These sponges go to 14

Friend of barfblog, and frequent contributor (and modeler extraordinaire), Don Schaffner writes,

I’m always interested in the way microbiology is perceived in the popular culture. When peer reviewed research articles get wide pick up, I’m especially interested. This happened recently with an article on kitchen sponges. Rob Mancini has already blogged about this right here on barfblog, but I’d like to share my thoughts and perspectives.

The fact the kitchen sponges can be massively contaminated by high levels of microorganisms is not news. This has been shown repeatedly in the peer reviewed literature.

What was apparently new in this latest article was the application of “454–pyrosequencing of 16S rRNA genes and fluorescence in situ hybridization coupled with confocal laser scanning microscopy (FISH–CLSM)”. And I get it. Molecular-based methods are all the rage, and the ability to visualize the presence of microorganisms is very important.

But we shouldn’t lose sight of the fact that experimental design, and proper experimental controls are important no matter what sort of science you’re doing. When I dug a little deeper into the above article I was shocked to learn that all of their conclusions were based on a sample of 14 sponges. That’s right, 14 sponges. Furthermore, the authors make claims that “sponge sanitation methods appear not sufficient to efectively reduce the bacterial load in kitchen sponges”. How did they know this? Well when they were collecting those 14 sponges they asked the sponge owners “to specify whether they regularly apply special measures to clean their sponge. The procedures mentioned were: heating in a microwave and rinsing with hot, soapy water”. Of the 14 sponges collected, in five cases the sponge owners reported applying special measures, although the authors do not which of the five used microwaving and which used rinsing with hot, soapy water.

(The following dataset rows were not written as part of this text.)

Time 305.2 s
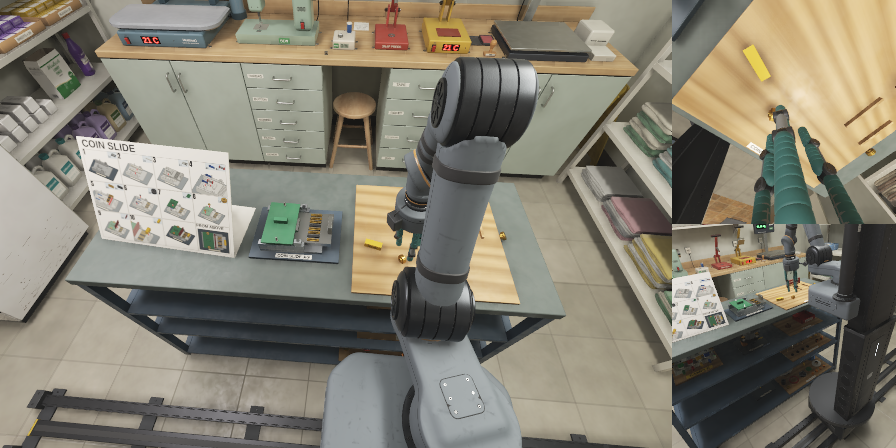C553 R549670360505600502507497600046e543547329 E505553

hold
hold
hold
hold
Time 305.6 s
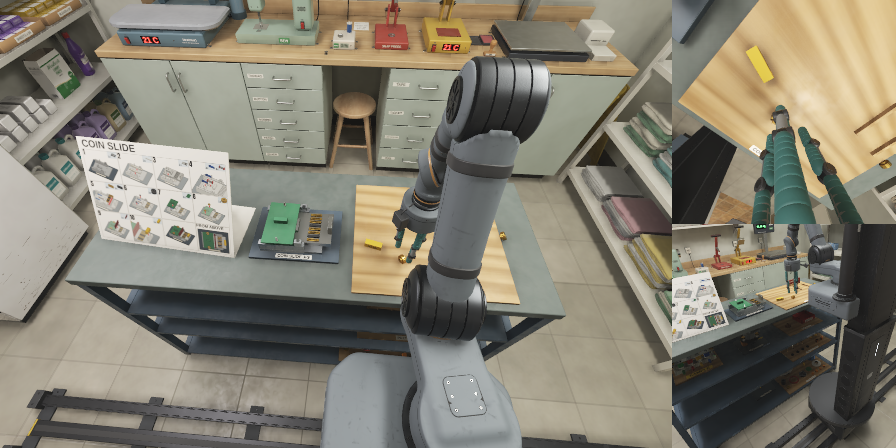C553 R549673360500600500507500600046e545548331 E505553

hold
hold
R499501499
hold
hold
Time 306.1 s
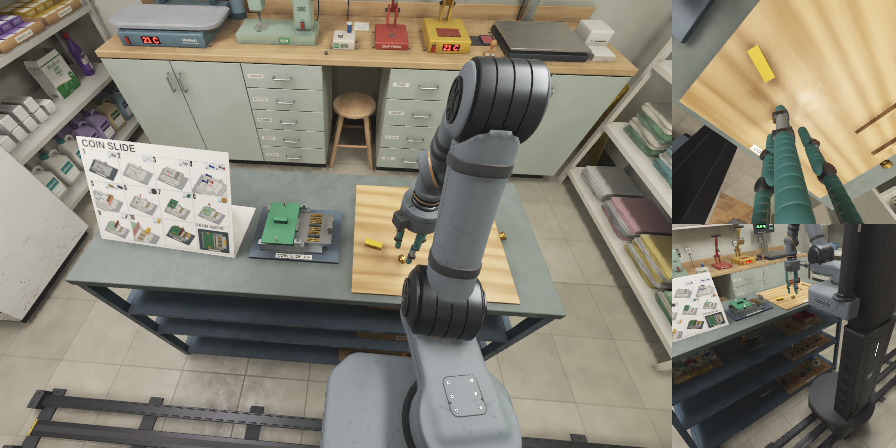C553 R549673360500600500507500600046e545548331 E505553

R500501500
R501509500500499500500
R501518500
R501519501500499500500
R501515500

What’s my take away message from this? By all means, go out there and use the hot new technology. But please don’t forget that sample size is very important, and while surveying people for their opinion about what they do might be convenient, it’s no substitute for actually investigating. And if I had to predict the effect of washing sponges with hot soapy water? Probably no different than washing in cold soapy water.

And if anybody out there has access to “454–pyrosequencing of 16S rRNA genes and fluorescence in situ hybridization coupled with confocal laser scanning microscopy (FISH–CLSM)“ and wants to collaborate, I am available.